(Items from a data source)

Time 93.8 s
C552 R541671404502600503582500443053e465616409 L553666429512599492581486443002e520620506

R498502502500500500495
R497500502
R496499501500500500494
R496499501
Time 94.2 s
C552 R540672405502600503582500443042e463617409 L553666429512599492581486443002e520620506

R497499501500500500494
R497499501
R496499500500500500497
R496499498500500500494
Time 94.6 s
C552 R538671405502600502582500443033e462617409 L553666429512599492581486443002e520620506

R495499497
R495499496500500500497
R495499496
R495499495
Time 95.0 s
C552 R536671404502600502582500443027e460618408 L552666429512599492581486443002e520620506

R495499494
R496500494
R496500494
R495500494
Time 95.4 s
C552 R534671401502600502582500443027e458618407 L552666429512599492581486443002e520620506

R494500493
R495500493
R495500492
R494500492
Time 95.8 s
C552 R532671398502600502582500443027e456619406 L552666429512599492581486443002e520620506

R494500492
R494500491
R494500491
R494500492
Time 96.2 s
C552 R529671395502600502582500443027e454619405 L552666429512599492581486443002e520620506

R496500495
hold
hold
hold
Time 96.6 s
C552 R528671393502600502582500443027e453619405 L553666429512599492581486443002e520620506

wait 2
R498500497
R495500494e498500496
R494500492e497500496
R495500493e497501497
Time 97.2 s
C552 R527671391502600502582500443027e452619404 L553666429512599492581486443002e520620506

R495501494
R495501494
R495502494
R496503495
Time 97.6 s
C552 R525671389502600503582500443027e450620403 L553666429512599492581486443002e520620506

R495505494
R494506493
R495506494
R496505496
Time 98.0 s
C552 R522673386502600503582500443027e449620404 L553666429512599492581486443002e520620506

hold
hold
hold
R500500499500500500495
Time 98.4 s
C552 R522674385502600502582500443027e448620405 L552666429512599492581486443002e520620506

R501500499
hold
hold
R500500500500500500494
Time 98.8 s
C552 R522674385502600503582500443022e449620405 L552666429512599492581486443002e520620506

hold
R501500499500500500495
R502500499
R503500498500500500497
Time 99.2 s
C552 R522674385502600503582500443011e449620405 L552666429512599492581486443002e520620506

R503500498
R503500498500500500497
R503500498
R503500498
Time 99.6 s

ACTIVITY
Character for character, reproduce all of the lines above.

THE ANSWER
Time 93.8 s
C552 R541671404502600503582500443053e465616409 L553666429512599492581486443002e520620506

R498502502500500500495
R497500502
R496499501500500500494
R496499501
Time 94.2 s
C552 R540672405502600503582500443042e463617409 L553666429512599492581486443002e520620506

R497499501500500500494
R497499501
R496499500500500500497
R496499498500500500494
Time 94.6 s
C552 R538671405502600502582500443033e462617409 L553666429512599492581486443002e520620506

R495499497
R495499496500500500497
R495499496
R495499495
Time 95.0 s
C552 R536671404502600502582500443027e460618408 L552666429512599492581486443002e520620506

R495499494
R496500494
R496500494
R495500494
Time 95.4 s
C552 R534671401502600502582500443027e458618407 L552666429512599492581486443002e520620506

R494500493
R495500493
R495500492
R494500492
Time 95.8 s
C552 R532671398502600502582500443027e456619406 L552666429512599492581486443002e520620506

R494500492
R494500491
R494500491
R494500492
Time 96.2 s
C552 R529671395502600502582500443027e454619405 L552666429512599492581486443002e520620506

R496500495
hold
hold
hold
Time 96.6 s
C552 R528671393502600502582500443027e453619405 L553666429512599492581486443002e520620506

wait 2
R498500497
R495500494e498500496
R494500492e497500496
R495500493e497501497
Time 97.2 s
C552 R527671391502600502582500443027e452619404 L553666429512599492581486443002e520620506

R495501494
R495501494
R495502494
R496503495
Time 97.6 s
C552 R525671389502600503582500443027e450620403 L553666429512599492581486443002e520620506

R495505494
R494506493
R495506494
R496505496
Time 98.0 s
C552 R522673386502600503582500443027e449620404 L553666429512599492581486443002e520620506

hold
hold
hold
R500500499500500500495
Time 98.4 s
C552 R522674385502600502582500443027e448620405 L552666429512599492581486443002e520620506

R501500499
hold
hold
R500500500500500500494
Time 98.8 s
C552 R522674385502600503582500443022e449620405 L552666429512599492581486443002e520620506

hold
R501500499500500500495
R502500499
R503500498500500500497
Time 99.2 s
C552 R522674385502600503582500443011e449620405 L552666429512599492581486443002e520620506

R503500498
R503500498500500500497
R503500498
R503500498
Time 99.6 s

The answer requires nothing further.